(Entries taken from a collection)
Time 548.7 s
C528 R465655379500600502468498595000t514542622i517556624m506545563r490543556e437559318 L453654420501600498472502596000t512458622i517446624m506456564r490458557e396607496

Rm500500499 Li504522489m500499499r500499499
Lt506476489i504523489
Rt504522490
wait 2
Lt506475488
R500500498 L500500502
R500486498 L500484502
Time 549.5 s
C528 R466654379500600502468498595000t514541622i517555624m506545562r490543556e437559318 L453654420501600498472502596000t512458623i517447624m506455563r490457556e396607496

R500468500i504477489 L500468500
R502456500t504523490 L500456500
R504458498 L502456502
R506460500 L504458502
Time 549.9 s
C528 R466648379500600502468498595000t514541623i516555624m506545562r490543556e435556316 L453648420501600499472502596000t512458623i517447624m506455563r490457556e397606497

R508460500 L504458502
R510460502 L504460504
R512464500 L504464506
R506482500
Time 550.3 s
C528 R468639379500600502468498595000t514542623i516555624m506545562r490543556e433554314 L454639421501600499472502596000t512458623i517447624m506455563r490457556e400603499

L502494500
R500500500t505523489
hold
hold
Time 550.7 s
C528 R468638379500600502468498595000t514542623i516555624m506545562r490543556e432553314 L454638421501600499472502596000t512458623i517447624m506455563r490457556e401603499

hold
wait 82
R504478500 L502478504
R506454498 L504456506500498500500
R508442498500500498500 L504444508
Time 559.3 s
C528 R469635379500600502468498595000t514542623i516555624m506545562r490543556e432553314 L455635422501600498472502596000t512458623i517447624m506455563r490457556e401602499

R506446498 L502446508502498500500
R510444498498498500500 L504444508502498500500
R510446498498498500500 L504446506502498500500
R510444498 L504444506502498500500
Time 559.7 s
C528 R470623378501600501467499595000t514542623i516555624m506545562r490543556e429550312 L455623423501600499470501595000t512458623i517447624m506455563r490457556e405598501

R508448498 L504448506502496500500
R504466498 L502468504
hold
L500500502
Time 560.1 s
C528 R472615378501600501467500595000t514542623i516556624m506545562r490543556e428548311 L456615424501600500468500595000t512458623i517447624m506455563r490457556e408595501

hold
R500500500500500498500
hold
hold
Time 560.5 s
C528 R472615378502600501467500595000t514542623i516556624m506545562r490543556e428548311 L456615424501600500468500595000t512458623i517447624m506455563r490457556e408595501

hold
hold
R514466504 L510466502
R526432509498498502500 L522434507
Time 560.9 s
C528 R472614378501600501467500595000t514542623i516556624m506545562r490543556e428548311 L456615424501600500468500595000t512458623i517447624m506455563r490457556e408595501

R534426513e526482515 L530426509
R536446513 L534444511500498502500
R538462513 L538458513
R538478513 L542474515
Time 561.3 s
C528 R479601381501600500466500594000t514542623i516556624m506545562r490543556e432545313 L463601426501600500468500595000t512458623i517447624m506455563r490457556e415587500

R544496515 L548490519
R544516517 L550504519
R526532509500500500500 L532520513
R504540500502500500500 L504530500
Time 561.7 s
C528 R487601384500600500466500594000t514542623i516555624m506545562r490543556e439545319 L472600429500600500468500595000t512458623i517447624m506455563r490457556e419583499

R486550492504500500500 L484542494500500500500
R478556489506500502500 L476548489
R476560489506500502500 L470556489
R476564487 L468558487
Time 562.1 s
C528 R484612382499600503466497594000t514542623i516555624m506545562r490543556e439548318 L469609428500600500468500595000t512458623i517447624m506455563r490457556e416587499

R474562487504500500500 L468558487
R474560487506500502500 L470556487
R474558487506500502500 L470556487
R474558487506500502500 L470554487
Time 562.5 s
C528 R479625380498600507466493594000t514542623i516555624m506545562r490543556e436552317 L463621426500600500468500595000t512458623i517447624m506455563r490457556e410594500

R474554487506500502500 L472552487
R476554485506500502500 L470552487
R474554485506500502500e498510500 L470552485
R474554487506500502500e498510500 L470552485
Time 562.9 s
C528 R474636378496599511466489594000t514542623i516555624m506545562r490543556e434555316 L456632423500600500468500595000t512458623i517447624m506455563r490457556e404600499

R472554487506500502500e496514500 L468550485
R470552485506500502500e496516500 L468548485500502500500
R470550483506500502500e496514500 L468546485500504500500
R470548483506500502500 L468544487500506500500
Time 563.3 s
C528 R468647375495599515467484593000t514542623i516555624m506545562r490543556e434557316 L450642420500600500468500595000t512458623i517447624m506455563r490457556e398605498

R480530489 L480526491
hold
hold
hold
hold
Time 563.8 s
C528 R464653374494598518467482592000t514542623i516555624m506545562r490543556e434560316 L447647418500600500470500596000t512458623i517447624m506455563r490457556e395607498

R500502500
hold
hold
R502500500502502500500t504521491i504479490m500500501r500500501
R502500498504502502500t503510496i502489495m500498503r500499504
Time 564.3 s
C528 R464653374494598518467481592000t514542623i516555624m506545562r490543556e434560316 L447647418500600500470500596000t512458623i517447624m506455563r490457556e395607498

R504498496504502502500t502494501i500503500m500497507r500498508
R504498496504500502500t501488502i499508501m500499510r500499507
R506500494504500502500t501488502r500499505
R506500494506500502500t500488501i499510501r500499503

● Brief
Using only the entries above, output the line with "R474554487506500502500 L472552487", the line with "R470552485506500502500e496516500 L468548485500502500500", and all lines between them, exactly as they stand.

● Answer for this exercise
R474554487506500502500 L472552487
R476554485506500502500 L470552487
R474554485506500502500e498510500 L470552485
R474554487506500502500e498510500 L470552485
Time 562.9 s
C528 R474636378496599511466489594000t514542623i516555624m506545562r490543556e434555316 L456632423500600500468500595000t512458623i517447624m506455563r490457556e404600499

R472554487506500502500e496514500 L468550485
R470552485506500502500e496516500 L468548485500502500500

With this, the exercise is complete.